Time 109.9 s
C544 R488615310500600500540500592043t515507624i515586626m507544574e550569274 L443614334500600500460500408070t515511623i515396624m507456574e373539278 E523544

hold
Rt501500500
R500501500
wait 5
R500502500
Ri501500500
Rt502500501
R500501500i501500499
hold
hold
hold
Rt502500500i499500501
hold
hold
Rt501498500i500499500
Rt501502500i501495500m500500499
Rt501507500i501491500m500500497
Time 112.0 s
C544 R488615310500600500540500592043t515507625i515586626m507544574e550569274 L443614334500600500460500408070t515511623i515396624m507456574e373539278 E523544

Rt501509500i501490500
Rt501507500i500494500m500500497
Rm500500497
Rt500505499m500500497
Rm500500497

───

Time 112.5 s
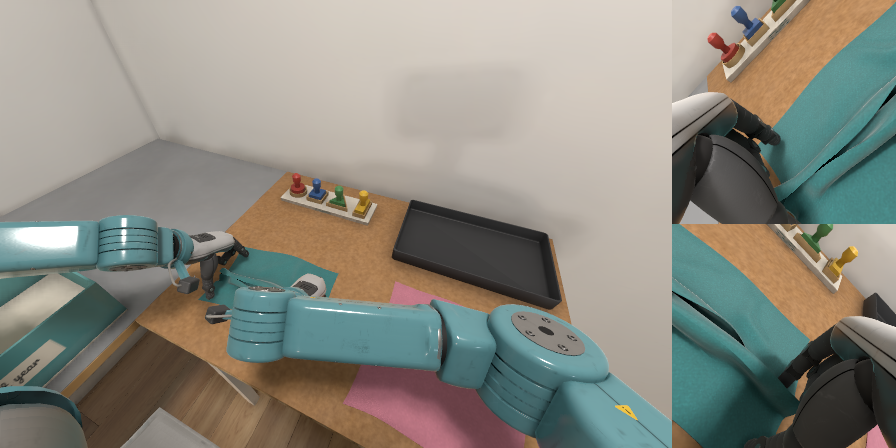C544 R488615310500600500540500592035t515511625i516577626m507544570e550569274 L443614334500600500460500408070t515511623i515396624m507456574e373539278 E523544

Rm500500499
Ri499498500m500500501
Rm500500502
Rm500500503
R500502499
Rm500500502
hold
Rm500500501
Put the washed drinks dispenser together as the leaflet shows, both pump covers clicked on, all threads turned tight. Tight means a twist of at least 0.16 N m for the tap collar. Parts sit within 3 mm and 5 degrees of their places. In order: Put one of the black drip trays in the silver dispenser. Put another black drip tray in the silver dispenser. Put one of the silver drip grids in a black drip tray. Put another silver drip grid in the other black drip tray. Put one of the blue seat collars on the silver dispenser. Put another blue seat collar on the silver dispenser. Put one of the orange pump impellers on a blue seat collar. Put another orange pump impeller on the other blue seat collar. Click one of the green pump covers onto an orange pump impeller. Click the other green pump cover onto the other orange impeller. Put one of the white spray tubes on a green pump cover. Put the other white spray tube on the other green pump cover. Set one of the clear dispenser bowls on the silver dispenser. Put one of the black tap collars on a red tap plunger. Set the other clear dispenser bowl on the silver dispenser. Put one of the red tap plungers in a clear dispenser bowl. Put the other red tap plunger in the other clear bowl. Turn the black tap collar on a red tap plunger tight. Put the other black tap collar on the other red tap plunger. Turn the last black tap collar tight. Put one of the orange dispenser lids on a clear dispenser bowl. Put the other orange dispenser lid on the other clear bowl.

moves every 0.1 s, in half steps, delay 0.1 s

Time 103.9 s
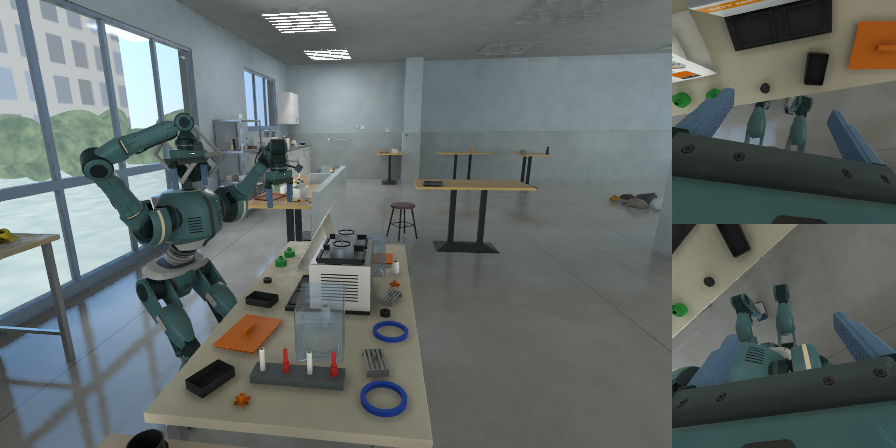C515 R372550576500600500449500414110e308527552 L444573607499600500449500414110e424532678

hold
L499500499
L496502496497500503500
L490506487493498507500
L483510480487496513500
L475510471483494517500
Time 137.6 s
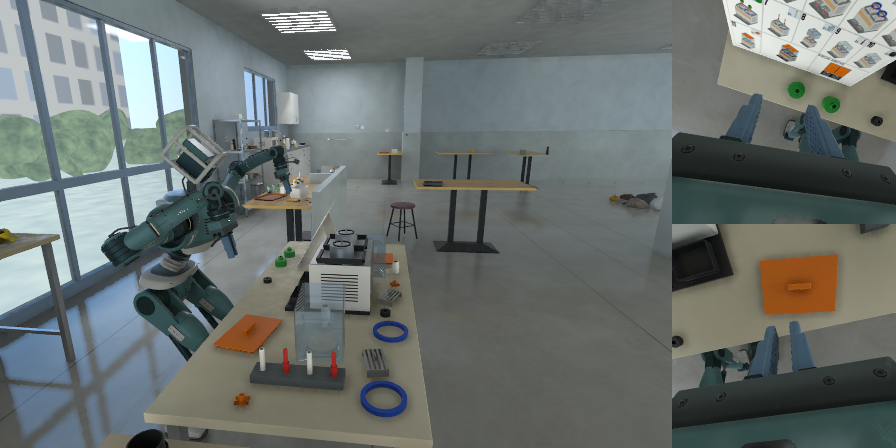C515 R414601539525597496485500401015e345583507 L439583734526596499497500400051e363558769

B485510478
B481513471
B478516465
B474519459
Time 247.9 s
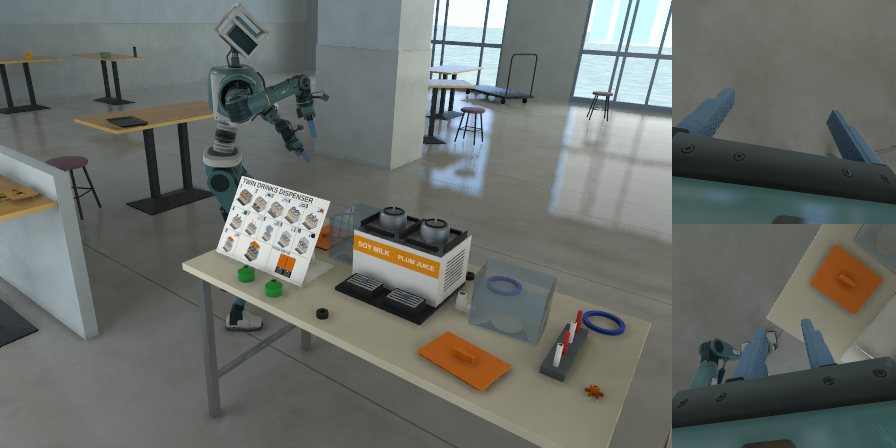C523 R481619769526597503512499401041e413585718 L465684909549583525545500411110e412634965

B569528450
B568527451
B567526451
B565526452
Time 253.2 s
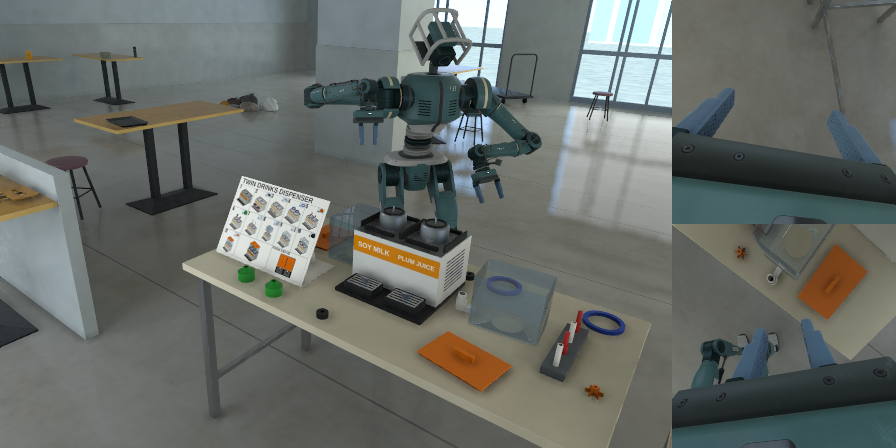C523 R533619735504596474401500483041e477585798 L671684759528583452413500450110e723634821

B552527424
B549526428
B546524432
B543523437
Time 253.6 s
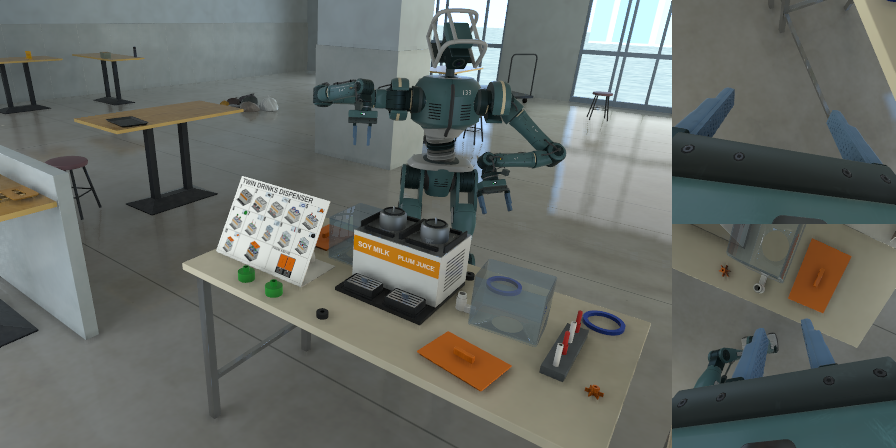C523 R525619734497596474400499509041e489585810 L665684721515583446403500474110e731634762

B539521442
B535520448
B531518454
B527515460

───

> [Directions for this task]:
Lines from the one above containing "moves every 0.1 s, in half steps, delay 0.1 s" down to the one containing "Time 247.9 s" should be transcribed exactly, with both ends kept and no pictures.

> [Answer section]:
moves every 0.1 s, in half steps, delay 0.1 s

Time 103.9 s
C515 R372550576500600500449500414110e308527552 L444573607499600500449500414110e424532678

hold
L499500499
L496502496497500503500
L490506487493498507500
L483510480487496513500
L475510471483494517500
Time 137.6 s
C515 R414601539525597496485500401015e345583507 L439583734526596499497500400051e363558769

B485510478
B481513471
B478516465
B474519459
Time 247.9 s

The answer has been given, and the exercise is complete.